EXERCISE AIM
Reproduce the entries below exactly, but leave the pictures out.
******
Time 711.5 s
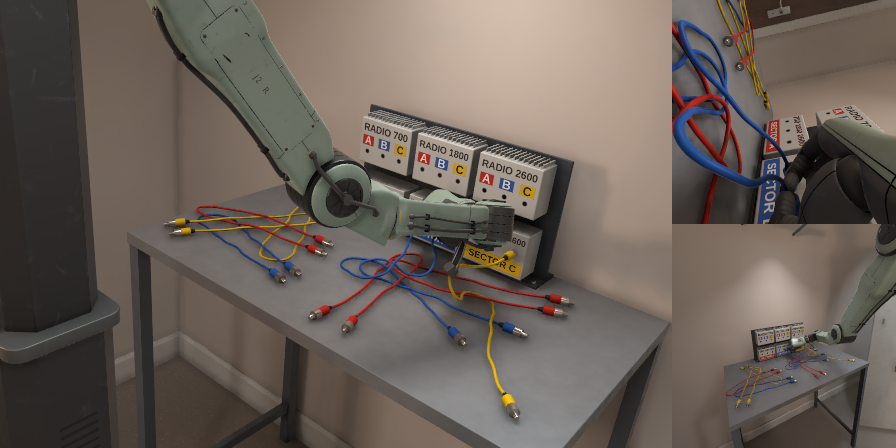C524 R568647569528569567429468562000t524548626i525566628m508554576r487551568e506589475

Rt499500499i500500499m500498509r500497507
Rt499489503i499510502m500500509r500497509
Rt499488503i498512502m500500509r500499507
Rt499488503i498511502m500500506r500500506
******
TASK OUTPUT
Time 711.5 s
C524 R568647569528569567429468562000t524548626i525566628m508554576r487551568e506589475

Rt499500499i500500499m500498509r500497507
Rt499489503i499510502m500500509r500497509
Rt499488503i498512502m500500509r500499507
Rt499488503i498511502m500500506r500500506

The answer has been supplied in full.